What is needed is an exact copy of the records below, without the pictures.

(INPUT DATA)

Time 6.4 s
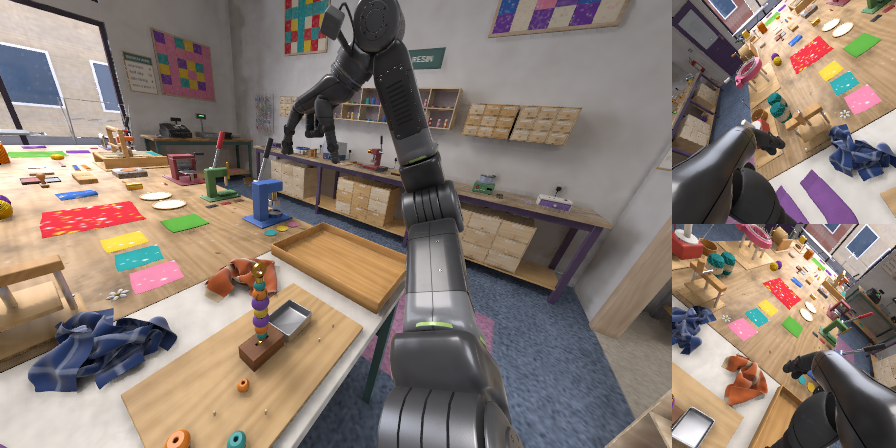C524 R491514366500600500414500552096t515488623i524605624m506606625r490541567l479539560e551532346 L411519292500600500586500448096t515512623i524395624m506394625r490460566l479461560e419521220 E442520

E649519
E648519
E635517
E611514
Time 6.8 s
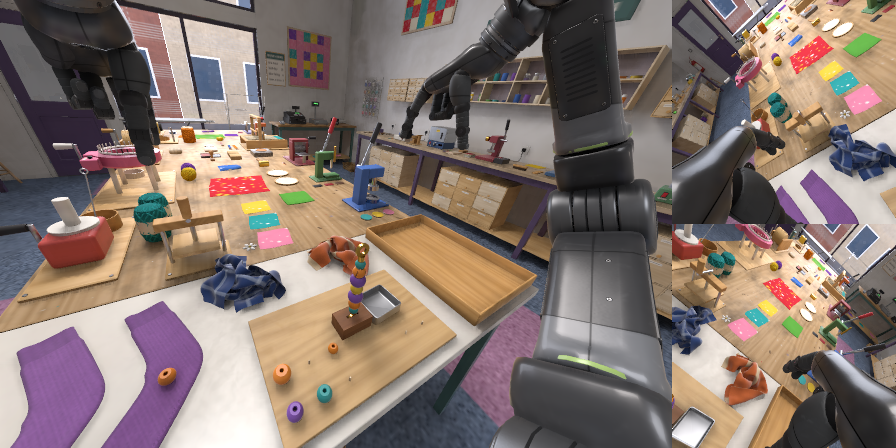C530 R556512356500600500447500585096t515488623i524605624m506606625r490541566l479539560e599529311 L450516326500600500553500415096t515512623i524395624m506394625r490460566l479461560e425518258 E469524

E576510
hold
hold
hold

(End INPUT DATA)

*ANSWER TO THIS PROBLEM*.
Time 6.4 s
C524 R491514366500600500414500552096t515488623i524605624m506606625r490541567l479539560e551532346 L411519292500600500586500448096t515512623i524395624m506394625r490460566l479461560e419521220 E442520

E649519
E648519
E635517
E611514
Time 6.8 s
C530 R556512356500600500447500585096t515488623i524605624m506606625r490541566l479539560e599529311 L450516326500600500553500415096t515512623i524395624m506394625r490460566l479461560e425518258 E469524

E576510
hold
hold
hold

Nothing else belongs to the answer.